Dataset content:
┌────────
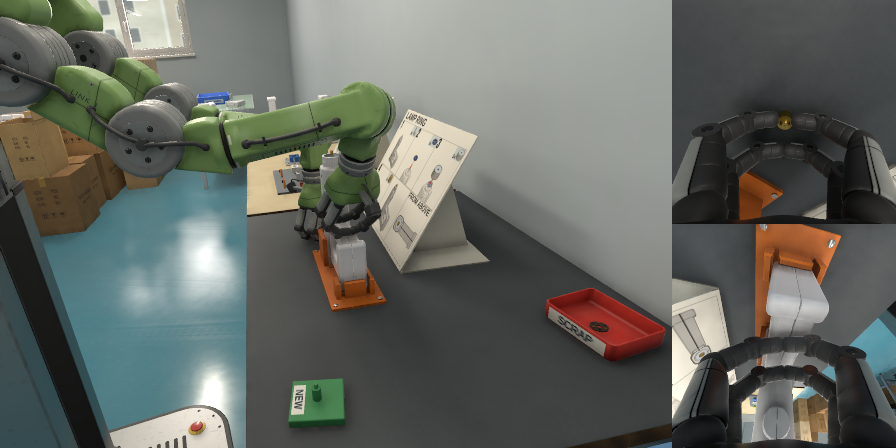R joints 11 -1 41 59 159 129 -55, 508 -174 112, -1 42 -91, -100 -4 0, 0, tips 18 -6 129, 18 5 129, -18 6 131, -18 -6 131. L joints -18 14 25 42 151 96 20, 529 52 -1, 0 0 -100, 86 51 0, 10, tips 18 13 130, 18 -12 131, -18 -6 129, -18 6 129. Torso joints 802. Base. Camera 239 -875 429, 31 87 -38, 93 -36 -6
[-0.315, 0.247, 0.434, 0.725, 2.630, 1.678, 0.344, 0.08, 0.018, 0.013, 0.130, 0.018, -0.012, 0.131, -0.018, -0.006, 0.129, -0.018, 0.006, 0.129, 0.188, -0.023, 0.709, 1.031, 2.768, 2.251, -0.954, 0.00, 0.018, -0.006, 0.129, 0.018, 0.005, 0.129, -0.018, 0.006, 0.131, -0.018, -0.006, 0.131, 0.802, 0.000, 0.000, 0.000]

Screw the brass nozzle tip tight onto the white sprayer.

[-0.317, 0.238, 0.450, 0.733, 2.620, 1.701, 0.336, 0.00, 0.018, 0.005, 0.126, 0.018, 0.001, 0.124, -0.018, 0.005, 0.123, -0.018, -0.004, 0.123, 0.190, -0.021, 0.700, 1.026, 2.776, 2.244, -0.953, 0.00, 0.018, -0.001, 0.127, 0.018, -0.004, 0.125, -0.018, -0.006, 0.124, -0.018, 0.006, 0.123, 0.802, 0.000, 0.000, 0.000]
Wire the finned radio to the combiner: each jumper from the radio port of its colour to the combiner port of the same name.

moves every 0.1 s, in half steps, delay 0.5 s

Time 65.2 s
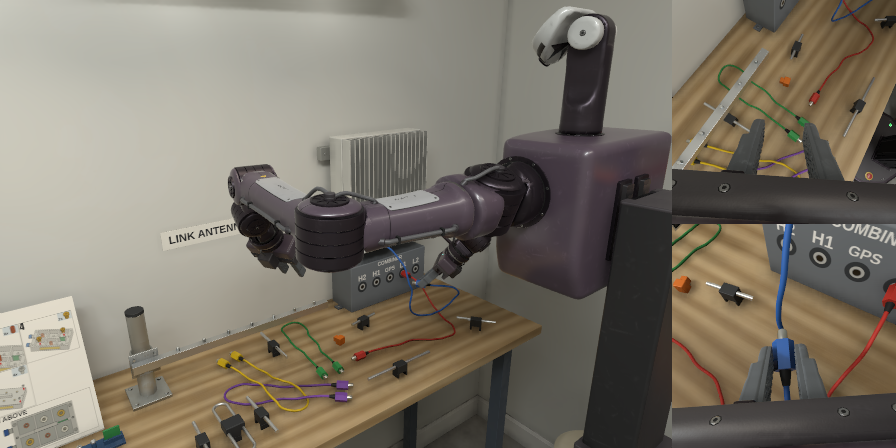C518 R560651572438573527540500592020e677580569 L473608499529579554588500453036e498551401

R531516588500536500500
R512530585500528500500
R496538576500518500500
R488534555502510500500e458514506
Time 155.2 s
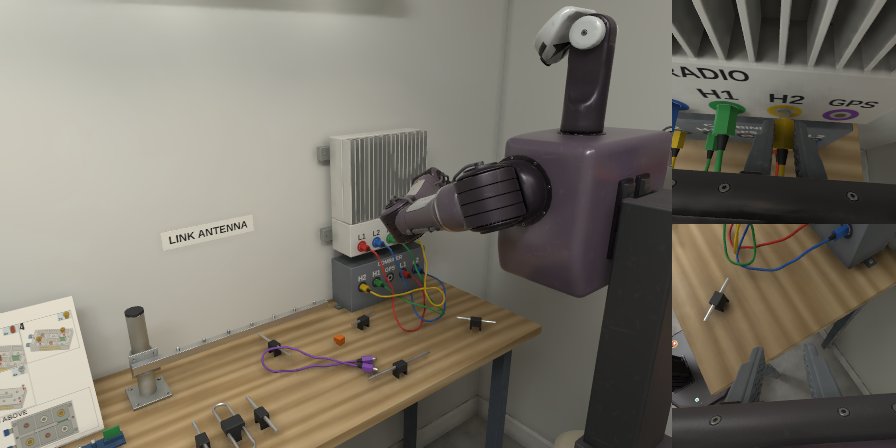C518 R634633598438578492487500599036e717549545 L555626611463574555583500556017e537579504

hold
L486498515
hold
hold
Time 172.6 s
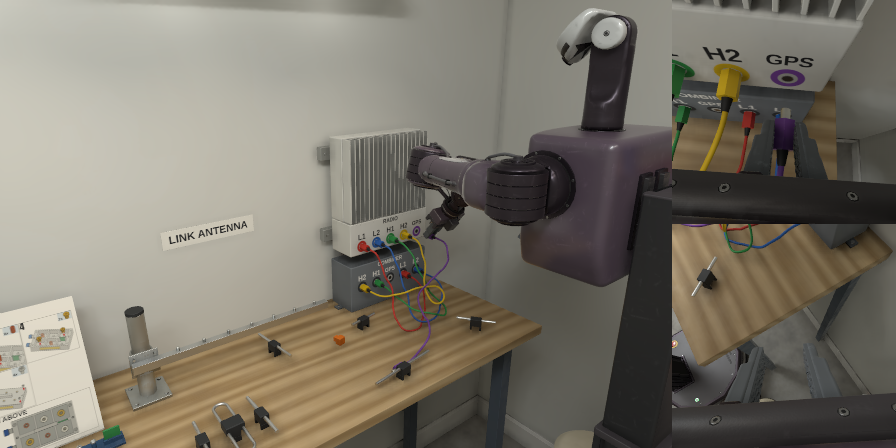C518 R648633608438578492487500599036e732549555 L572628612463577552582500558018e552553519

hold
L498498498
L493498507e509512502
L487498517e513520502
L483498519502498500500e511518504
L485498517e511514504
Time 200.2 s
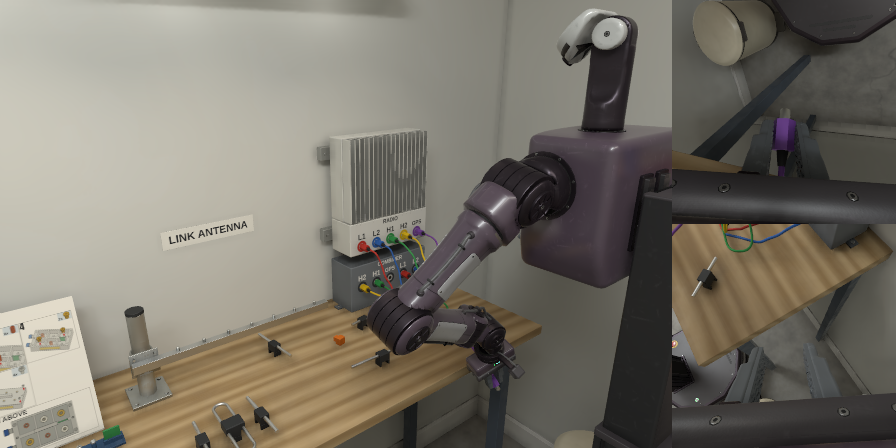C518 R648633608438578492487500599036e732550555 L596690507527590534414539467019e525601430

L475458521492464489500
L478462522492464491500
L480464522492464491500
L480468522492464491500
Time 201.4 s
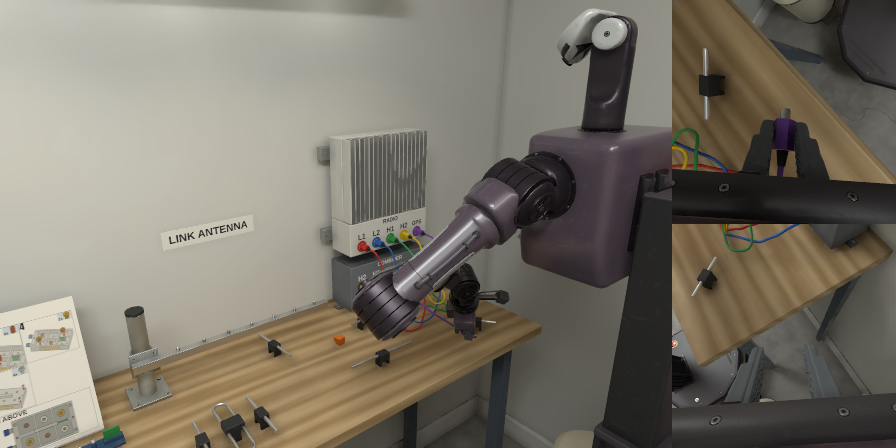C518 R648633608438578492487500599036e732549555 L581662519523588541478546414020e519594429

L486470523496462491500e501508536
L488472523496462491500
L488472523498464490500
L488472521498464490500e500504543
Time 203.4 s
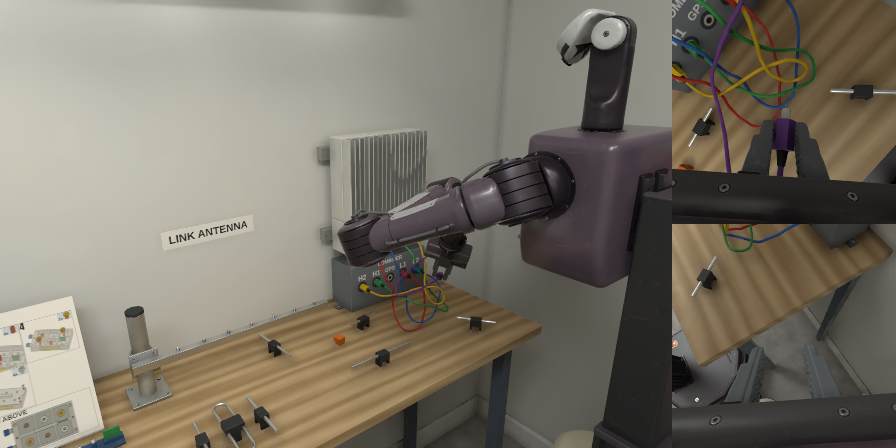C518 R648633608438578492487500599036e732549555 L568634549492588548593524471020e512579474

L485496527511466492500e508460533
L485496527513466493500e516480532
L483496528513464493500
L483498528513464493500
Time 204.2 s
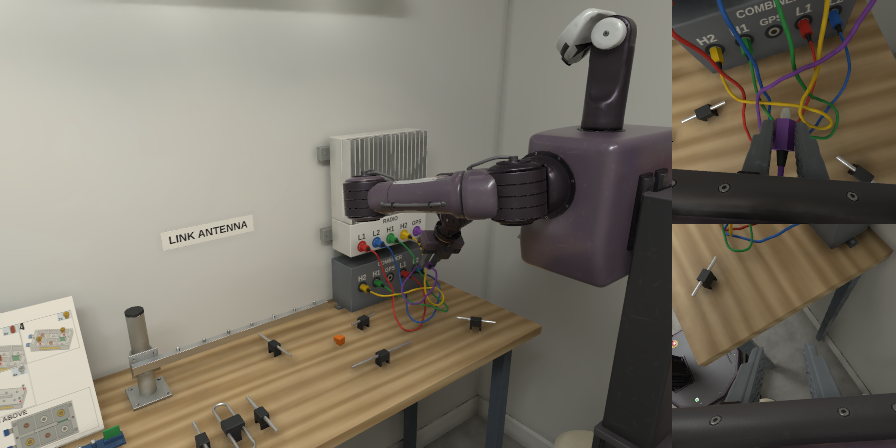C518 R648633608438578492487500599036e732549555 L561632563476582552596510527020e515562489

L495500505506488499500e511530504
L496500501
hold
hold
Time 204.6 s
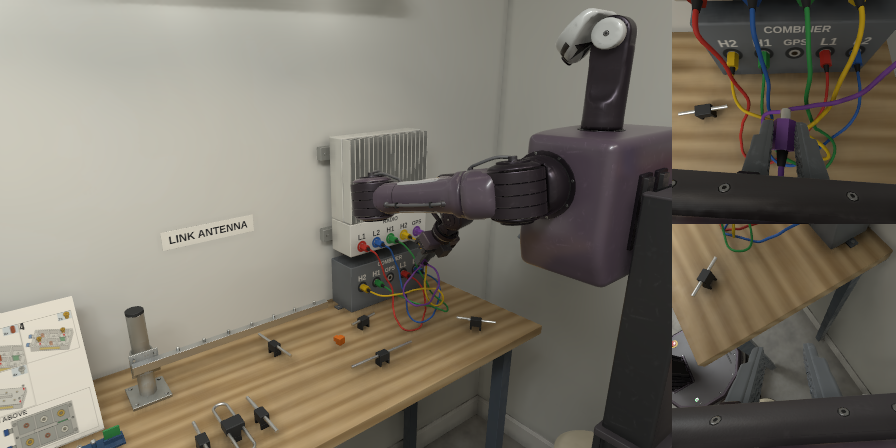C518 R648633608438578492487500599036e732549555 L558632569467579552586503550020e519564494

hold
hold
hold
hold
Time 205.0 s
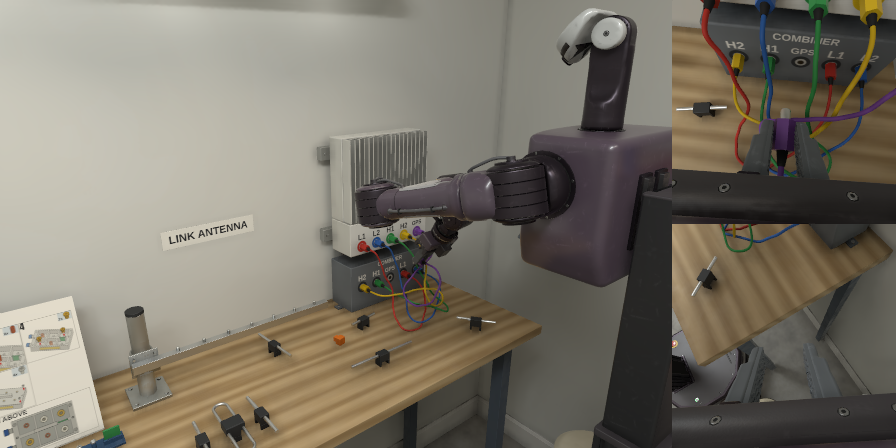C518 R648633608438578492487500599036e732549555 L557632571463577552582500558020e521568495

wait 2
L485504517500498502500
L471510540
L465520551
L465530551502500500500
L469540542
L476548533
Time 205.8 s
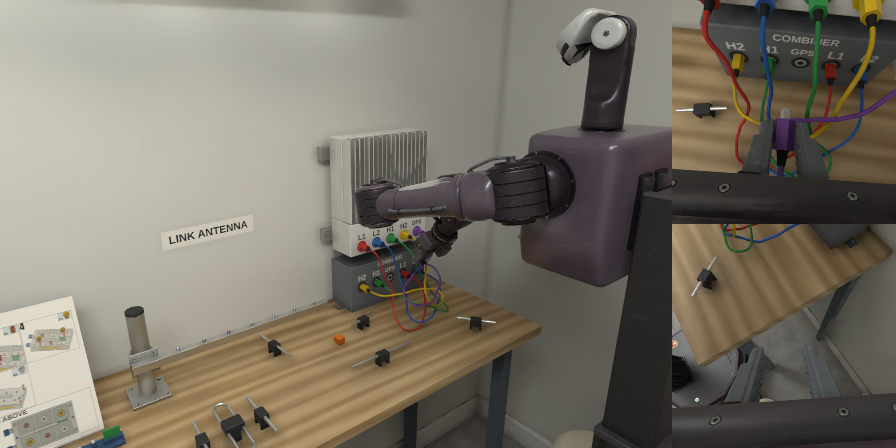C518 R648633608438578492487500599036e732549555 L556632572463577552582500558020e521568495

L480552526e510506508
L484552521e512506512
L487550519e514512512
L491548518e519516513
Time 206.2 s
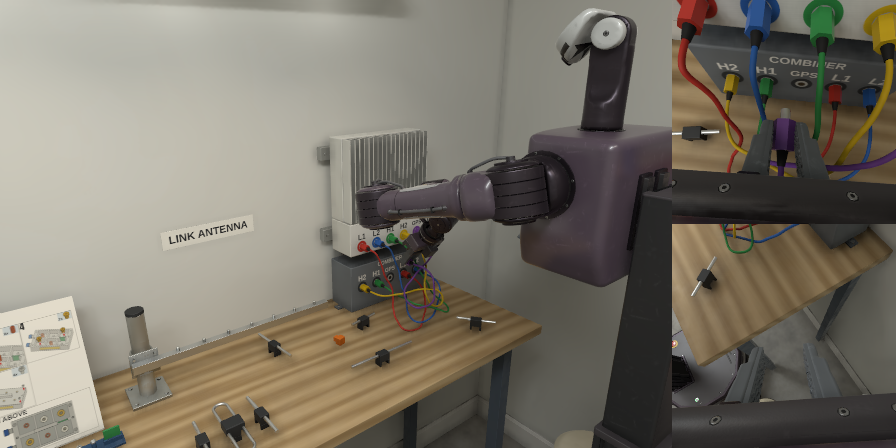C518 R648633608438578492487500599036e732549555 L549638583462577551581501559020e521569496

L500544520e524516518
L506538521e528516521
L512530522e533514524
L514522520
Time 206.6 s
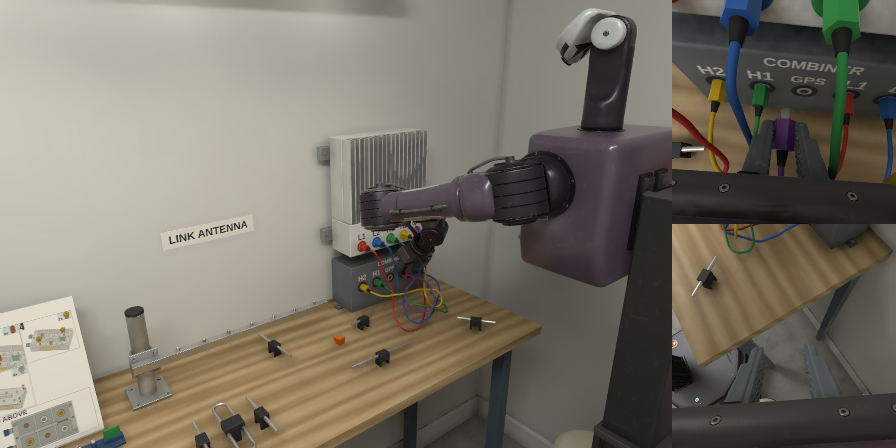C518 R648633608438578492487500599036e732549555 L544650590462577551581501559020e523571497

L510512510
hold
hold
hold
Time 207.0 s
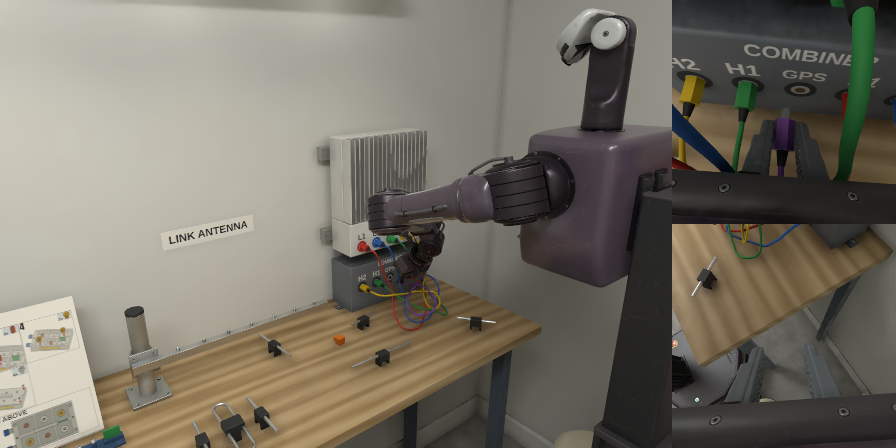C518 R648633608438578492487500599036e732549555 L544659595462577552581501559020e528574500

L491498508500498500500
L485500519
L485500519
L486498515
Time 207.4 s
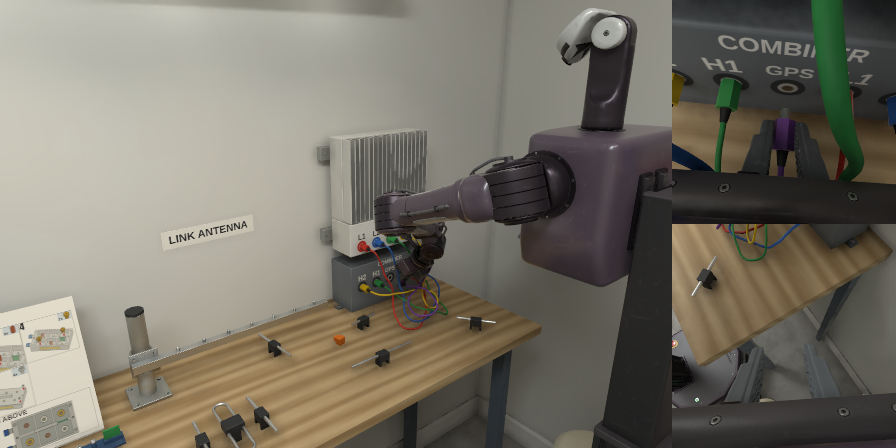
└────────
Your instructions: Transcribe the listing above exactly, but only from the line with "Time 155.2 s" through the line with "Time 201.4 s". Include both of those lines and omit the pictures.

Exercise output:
Time 155.2 s
C518 R634633598438578492487500599036e717549545 L555626611463574555583500556017e537579504

hold
L486498515
hold
hold
Time 172.6 s
C518 R648633608438578492487500599036e732549555 L572628612463577552582500558018e552553519

hold
L498498498
L493498507e509512502
L487498517e513520502
L483498519502498500500e511518504
L485498517e511514504
Time 200.2 s
C518 R648633608438578492487500599036e732550555 L596690507527590534414539467019e525601430

L475458521492464489500
L478462522492464491500
L480464522492464491500
L480468522492464491500
Time 201.4 s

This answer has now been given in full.